Acceleration structures are required for both ray pipelines (VK_KHR_ray_tracing_pipeline) and ray queries (VK_KHR_ray_query).

To create an acceleration structure:

  • Populate an instance of VkAccelerationStructureBuildGeometryInfoKHR with the acceleration structure type, geometry types, counts, and maximum sizes. The geometry data does not need to be populated at this point.

  • Call vkGetAccelerationStructureBuildSizesKHR to get the memory size requirements to perform a build.

  • Allocate buffers of sufficient size to hold the acceleration structure (VkAccelerationStructureBuildSizesKHR::accelerationStructureSize) and build scratch buffer (VkAccelerationStructureBuildSizesKHR::buildScratchSize)

  • Call vkCreateAccelerationStructureKHR to create an acceleration structure at a specified location within a buffer

  • Call vkCmdBuildAccelerationStructuresKHR to build the acceleration structure. The previously populated VkAccelerationStructureBuildGeometryInfoKHR should be used as a parameter here, along with the destination acceleration structure object, build scratch buffer, and geometry data pointers (for vertices, indices and transforms)

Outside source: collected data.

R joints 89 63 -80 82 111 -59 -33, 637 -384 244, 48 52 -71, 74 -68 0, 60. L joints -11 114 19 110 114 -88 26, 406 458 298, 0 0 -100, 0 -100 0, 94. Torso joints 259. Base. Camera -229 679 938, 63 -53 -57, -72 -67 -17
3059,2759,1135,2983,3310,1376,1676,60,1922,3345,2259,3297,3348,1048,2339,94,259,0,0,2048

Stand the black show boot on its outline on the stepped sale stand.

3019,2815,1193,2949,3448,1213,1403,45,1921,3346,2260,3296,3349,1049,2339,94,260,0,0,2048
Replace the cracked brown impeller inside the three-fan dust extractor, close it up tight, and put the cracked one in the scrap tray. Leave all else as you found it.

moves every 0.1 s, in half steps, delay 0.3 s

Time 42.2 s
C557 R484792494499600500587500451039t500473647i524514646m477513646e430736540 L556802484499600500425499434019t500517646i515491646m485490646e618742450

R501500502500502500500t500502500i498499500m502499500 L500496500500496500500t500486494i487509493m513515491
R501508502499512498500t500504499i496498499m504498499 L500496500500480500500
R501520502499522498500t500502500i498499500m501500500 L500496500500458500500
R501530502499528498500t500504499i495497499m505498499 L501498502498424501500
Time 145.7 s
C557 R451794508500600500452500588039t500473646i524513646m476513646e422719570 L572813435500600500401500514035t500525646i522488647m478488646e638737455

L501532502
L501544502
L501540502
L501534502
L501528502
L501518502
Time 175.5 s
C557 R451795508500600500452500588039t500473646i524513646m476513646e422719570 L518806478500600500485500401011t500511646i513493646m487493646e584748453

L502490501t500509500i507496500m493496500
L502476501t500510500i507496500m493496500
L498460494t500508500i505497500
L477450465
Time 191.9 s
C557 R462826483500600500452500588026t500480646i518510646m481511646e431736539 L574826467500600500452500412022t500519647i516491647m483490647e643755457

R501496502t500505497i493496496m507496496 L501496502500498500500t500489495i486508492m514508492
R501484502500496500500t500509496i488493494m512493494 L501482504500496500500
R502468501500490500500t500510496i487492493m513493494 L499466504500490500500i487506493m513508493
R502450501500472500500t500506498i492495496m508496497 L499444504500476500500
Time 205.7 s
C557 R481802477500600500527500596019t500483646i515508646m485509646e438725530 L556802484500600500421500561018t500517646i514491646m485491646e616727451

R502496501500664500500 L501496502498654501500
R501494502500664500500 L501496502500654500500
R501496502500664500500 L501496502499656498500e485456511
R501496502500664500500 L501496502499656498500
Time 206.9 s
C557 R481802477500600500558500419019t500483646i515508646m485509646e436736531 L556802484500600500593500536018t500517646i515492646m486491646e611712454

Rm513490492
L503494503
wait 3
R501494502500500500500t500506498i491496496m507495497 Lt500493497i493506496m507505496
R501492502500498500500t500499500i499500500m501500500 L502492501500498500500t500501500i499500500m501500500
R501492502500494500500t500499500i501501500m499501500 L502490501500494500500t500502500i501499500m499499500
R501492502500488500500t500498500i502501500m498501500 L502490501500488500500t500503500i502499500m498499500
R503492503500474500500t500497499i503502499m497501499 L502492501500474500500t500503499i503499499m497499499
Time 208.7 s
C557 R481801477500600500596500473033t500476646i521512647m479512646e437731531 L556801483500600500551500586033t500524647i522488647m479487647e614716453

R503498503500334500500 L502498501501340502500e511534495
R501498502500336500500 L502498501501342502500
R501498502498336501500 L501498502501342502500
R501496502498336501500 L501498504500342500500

VK_KHR_ray_tracing_pipeline

The VK_KHR_ray_tracing_pipeline extension introduces ray tracing pipelines. This new form of rendering pipeline is independent of the traditional rasterization pipeline. Ray tracing pipelines utilize a dedicated set of shader stages, distinct from the traditional vertex/geometry/fragment stages. Ray tracing pipelines also utilize dedicated commands to submit rendering work (vkCmdTraceRaysKHR and vkCmdTraceRaysIndirectKHR). These commands can be regarded as somewhat analagous to the drawing commands in traditional rasterization pipelines (vkCmdDraw and vkCmdDrawIndirect).

To trace rays:

  • Bind a ray tracing pipeline using vkCmdBindPipeline with VK_PIPELINE_BIND_POINT_RAY_TRACING_KHR

  • Call vkCmdTraceRaysKHR or vkCmdTraceRaysIndirectKHR

Ray tracing pipelines introduce several new shader domains. These are described below:

Ray Tracing Shaders
  • Ray generation shader represents the starting point for ray tracing. The ray tracing commands (vkCmdTraceRaysKHR and vkCmdTraceRaysIndirectKHR) launch a grid of shader invocations, similar to compute shaders. A ray generation shader constructs rays and begins tracing via the invocation of traceRayEXT(). Additionally, it processes the results from the hit group.

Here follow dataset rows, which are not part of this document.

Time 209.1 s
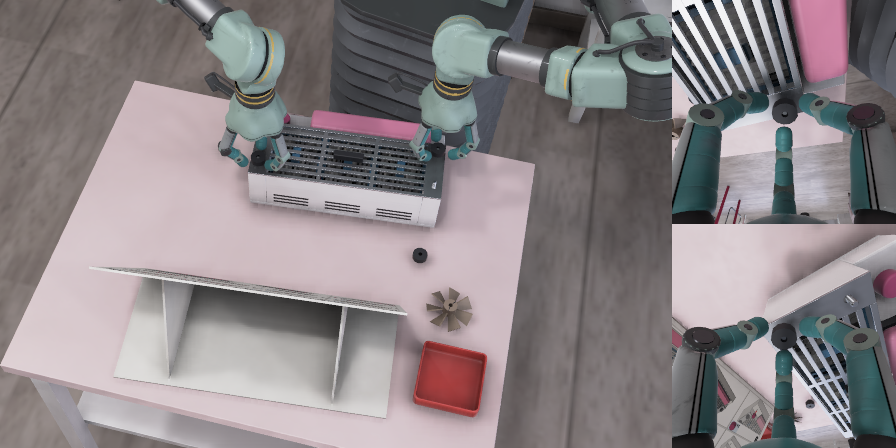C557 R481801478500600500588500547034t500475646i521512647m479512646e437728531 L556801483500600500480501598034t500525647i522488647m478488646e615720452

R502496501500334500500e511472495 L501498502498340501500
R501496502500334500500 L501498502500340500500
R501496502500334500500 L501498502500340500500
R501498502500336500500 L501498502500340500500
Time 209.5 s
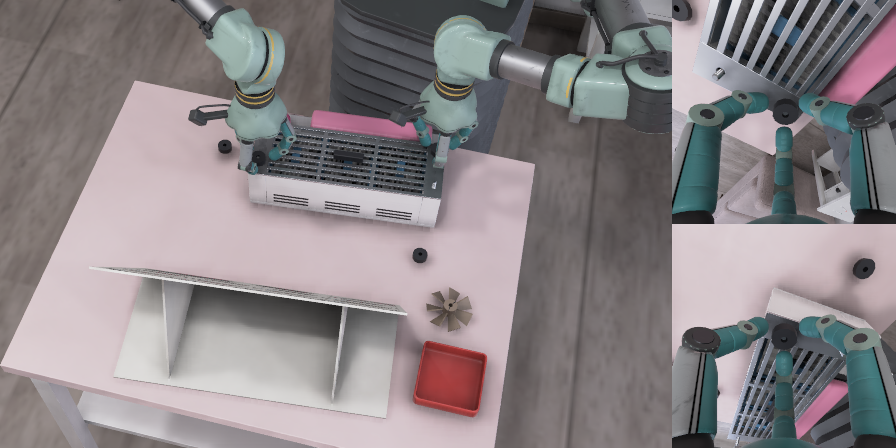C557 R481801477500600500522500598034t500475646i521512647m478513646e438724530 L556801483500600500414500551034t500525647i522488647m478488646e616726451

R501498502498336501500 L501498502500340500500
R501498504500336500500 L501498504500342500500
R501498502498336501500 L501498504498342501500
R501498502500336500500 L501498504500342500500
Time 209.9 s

  • Closest hit shaders are executed when the ray intersects the closest geometry. An application can support any number of closest hit shaders. They are typically used for carrying out lighting calculations and can recursively trace additional rays.

  • Miss shaders are executed instead of a closest hit shader when a ray does not intersect any geometry during traversal. A common use for a miss shader is to sample an environment map.

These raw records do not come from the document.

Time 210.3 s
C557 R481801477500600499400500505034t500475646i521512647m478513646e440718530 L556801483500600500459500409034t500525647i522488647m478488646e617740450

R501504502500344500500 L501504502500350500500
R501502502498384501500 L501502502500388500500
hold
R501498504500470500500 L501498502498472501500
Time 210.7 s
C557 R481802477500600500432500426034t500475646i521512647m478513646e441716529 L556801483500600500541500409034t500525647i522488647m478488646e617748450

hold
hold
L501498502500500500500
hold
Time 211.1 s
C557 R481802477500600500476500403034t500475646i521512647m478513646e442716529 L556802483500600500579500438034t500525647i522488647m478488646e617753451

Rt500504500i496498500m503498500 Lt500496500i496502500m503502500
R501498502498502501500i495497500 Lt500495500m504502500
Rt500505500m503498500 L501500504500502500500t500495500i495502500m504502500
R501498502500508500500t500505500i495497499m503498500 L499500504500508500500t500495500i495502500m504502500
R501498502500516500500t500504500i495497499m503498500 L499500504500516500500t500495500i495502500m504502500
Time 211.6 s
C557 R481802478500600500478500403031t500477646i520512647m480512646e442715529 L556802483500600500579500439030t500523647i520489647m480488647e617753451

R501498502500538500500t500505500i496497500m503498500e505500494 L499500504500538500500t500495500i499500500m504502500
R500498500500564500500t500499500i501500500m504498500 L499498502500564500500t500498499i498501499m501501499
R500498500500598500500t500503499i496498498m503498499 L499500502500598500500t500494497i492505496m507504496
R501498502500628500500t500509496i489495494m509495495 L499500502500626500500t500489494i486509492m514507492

  • The built-in intersection test is a ray-triangle test. Intersection shaders allow for custom intersection handling.

  • Similar to the closest hit shader, any-hit shaders are executed after an intersection is reported. The difference is that an any-hit shader are be invoked for any intersection in the ray interval defined by [tmin, tmax] and not the closest one to the origin of the ray. The any-hit shader is used to filter an intersection and therefore is often used to implement alpha-testing.

VK_KHR_ray_query

The VK_KHR_ray_query extension provides support for tracing rays from all shader types, including graphics, compute, and ray tracing pipelines.

Ray query requires that ray traversal code is explicitly included within the shader. This differs from ray tracing pipelines, where ray generation, intersection testing and handling of ray-geometry hits are represented as separate shader stages. Consequently, whilst ray query allows rays to be traced from a wider range of shader stages, it also restricts the range of optimizations that a Vulkan implementation might apply to the scheduling and tracing of rays.

The extension does not introduce additional API entry-points. It simply provides API support for the related SPIR-V and GLSL extensions (SPV_KHR_ray_query and GLSL_EXT_ray_query).

The functionality provided by VK_KHR_ray_query is complementary to that provided by VK_KHR_ray_tracing_pipeline, and the two extensions can be used together.

rayQueryEXT rq;

rayQueryInitializeEXT(rq, accStruct, gl_RayFlagsTerminateOnFirstHitEXT, cullMask, origin, tMin, direction, tMax);

// Traverse the acceleration structure and store information about the first intersection (if any)
rayQueryProceedEXT(rq);

if (rayQueryGetIntersectionTypeEXT(rq, true) == gl_RayQueryCommittedIntersectionNoneEXT) {
    // Not in shadow
}

VK_KHR_pipeline_library

VK_KHR_pipeline_library introduces pipeline libraries. A pipeline library is a special pipeline that was created using the VK_PIPELINE_CREATE_LIBRARY_BIT_KHR and cannot be bound and used directly. Instead, these are pipelines that represent a collection of shaders, shader groups and related state which can be linked into other pipelines.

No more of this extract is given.